How about equipment? Ferus’s fingers flew over the keys. Bacta shipments, totally normal. Full body scanners. He ran through various medical devices. He recognized some, but not others. He wasn’t a medical mastermind. He’d have to commit them to memory and then run them by Amie Antin.
He thought again of Zan Arbor and the patient he’d seen. Well, he hadn’t seen the patient. Zan Arbor had blocked whoever it was.
Ferus’s fingers stopped moving. He thought back to the glimpse he’d had inside that room.
She’d blocked whoever it was. He couldn’t see anything, just a corner of a tunic.
It had been a child. Zan Arbor couldn’ t have blocked a human adult. And Malory had told him that no other species were allowed at EmPal.
A child.
Ferus looked at the screen. The information was there. All he needed was time. He could keep digging, find more information, and piece by piece, he could have a picture of what this place was and if Darth Vader had been treated here.
Yes, there was his vengeance. But now there was this child. A child he didn’t know.
Roan, what should I do?
There was no answer, because Roan was dead. He would never hear his voice again.
He turned away from the console. He wrenched his attention away from the letters and numbers on the screen. He powered it down. The ghost images blinked off.
He left the room.
He was confused. What was he? Not quite a Jedi. Could he somehow progress to the full power of a Jedi Knight without the structure of the Temple and the wisdom of the Council? Could he do it on his own?
Didn’t he need the lessons the Emperor could give?
He was strong enough to resist the pull of evil. He could still access the best part of himself.
He was still a person who would be moved by the fate of a child.
He retraced his steps to the examining room where he’d seen Zan Arbor. It hadn’t been more than ten minutes since he’d seen her.
He sidled up to the door. He took the same glimpse inside.
This time he saw the child.
Lune.
Relief poured through him. To think he could have turned away! He had come so close to making the wrong choice. He would have turned his back on Astri’s son.
Was this what the dark side of the Force would do to him?
Another med technician entered, a human woman. Ferus experienced a shock when he realized he’d met her before. It was Linna Naltree, the sad-eyed scientist who’d been recruited to work on Ussa. What was she doing here? Had she joined Zan Arbor in her terrible work by choice? Impossible.
She crossed to Lune and laid a hand on his shoulder. Her fingers squeezed gently in reassurance. Anger crossed her face as she looked over at Zan Arbor.
This could be his way out. Linna would help them.
If Zan Arbor didn’t leave the room, he’d have to go in with his lightsaber. He’d rather avoid that. He needed as much lead time as he could get. Darth Vader was on the premises.
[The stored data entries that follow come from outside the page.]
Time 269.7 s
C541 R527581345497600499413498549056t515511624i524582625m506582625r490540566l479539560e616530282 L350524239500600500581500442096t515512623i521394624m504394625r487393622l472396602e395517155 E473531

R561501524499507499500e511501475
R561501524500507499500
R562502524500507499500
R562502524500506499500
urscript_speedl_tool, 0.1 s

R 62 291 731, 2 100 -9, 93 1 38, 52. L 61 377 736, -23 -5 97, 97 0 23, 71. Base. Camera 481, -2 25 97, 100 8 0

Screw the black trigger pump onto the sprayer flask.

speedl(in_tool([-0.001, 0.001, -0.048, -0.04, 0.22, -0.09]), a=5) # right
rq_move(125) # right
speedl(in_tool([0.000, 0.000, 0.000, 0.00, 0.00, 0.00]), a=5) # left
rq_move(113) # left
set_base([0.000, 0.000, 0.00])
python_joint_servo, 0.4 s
If he thought about it too long, he’d realize he didn’t stand a chance.
He was in danger from the Sith Holocron, but the Force was still here. He had to trust it. It was here, it was everywhere, even in the midst of evil. He could pull it from the air, and it could protect him and feed him. He had to remember the feeling that had led him here, to a child he thought he didn’t know. That feeling was what connected him to the Living Force.
He concentrated on Zan Arbor. He sent the Force toward her, hoping that he could affect her mind. He’d never been particularly good at it as a Padawan. He had been too rigid, Siri had told him. Too set in his own mind patterns to influence anyone else.
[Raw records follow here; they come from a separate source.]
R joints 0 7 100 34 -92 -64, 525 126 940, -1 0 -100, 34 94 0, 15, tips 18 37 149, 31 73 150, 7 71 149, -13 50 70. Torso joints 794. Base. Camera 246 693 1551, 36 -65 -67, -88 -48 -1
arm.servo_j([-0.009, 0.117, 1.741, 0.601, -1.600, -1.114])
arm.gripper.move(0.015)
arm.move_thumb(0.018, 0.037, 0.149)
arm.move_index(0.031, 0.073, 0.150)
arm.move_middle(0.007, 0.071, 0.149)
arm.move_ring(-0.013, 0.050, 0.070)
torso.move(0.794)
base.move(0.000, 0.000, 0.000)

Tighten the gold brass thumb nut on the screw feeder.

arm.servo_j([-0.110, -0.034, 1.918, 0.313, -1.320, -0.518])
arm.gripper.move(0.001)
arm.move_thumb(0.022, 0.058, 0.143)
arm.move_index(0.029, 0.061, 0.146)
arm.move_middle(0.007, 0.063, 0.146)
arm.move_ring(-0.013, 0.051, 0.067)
Well, he was no longer rigid.
Go and double-check everything. Can’t make a mistake. Go over the material in solitude. In solitude.
He sent the thought toward her and waited the split second that seemed like an eternity.
She shook her head slightly, then left the room by the other door.
Ferus didn’t hesitate. He burst in. Linna looked up, startled. Lune smiled.
“I knew you’d come,” he said.
“I don’t want to get you in trouble,” Ferus said to Linna. “But I’m taking Lune out of here.”
“You’re taking me, too,” Linna said. “I can’t stay here anymore. That woman is monstrous.”
It was more than he’d bargained for, but she’d smuggled Trever out from under the Imperial troops. He owed her. “All right. Hurry.” They exited the room and ran down the corridor. “Where did you come in?” Ferus asked.
“A landing stage,” Lune said. “Bog brought me.”
“How did you get up to this level? A turbolift?” Lune nodded.
A turbolift that wasn’t on the blueprints. He’d guessed there must be one. “Can you find it again?”